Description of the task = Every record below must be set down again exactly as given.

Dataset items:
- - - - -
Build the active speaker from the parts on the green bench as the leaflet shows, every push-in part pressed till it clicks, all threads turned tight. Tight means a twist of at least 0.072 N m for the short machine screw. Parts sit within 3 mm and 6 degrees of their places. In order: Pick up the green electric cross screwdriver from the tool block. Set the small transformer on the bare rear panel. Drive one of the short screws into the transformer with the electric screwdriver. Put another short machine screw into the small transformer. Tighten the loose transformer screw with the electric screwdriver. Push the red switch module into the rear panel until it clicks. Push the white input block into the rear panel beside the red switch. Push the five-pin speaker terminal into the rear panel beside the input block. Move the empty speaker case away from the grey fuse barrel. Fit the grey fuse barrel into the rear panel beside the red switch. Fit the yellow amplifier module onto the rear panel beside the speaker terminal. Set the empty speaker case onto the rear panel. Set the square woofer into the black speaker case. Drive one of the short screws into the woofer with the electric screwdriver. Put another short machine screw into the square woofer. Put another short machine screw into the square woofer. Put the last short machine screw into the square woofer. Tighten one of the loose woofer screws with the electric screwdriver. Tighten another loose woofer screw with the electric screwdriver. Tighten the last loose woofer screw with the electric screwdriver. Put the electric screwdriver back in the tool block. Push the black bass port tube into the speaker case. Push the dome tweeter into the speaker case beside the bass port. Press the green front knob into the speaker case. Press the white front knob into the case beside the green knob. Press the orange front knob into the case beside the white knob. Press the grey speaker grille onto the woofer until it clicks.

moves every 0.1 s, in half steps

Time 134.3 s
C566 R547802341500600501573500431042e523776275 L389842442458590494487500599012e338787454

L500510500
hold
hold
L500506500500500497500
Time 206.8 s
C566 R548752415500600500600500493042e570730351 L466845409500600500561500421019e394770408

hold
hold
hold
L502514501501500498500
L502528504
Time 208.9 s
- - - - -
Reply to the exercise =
Build the active speaker from the parts on the green bench as the leaflet shows, every push-in part pressed till it clicks, all threads turned tight. Tight means a twist of at least 0.072 N m for the short machine screw. Parts sit within 3 mm and 6 degrees of their places. In order: Pick up the green electric cross screwdriver from the tool block. Set the small transformer on the bare rear panel. Drive one of the short screws into the transformer with the electric screwdriver. Put another short machine screw into the small transformer. Tighten the loose transformer screw with the electric screwdriver. Push the red switch module into the rear panel until it clicks. Push the white input block into the rear panel beside the red switch. Push the five-pin speaker terminal into the rear panel beside the input block. Move the empty speaker case away from the grey fuse barrel. Fit the grey fuse barrel into the rear panel beside the red switch. Fit the yellow amplifier module onto the rear panel beside the speaker terminal. Set the empty speaker case onto the rear panel. Set the square woofer into the black speaker case. Drive one of the short screws into the woofer with the electric screwdriver. Put another short machine screw into the square woofer. Put another short machine screw into the square woofer. Put the last short machine screw into the square woofer. Tighten one of the loose woofer screws with the electric screwdriver. Tighten another loose woofer screw with the electric screwdriver. Tighten the last loose woofer screw with the electric screwdriver. Put the electric screwdriver back in the tool block. Push the black bass port tube into the speaker case. Push the dome tweeter into the speaker case beside the bass port. Press the green front knob into the speaker case. Press the white front knob into the case beside the green knob. Press the orange front knob into the case beside the white knob. Press the grey speaker grille onto the woofer until it clicks.

moves every 0.1 s, in half steps

Time 134.3 s
C566 R547802341500600501573500431042e523776275 L389842442458590494487500599012e338787454

L500510500
hold
hold
L500506500500500497500
Time 206.8 s
C566 R548752415500600500600500493042e570730351 L466845409500600500561500421019e394770408

hold
hold
hold
L502514501501500498500
L502528504
Time 208.9 s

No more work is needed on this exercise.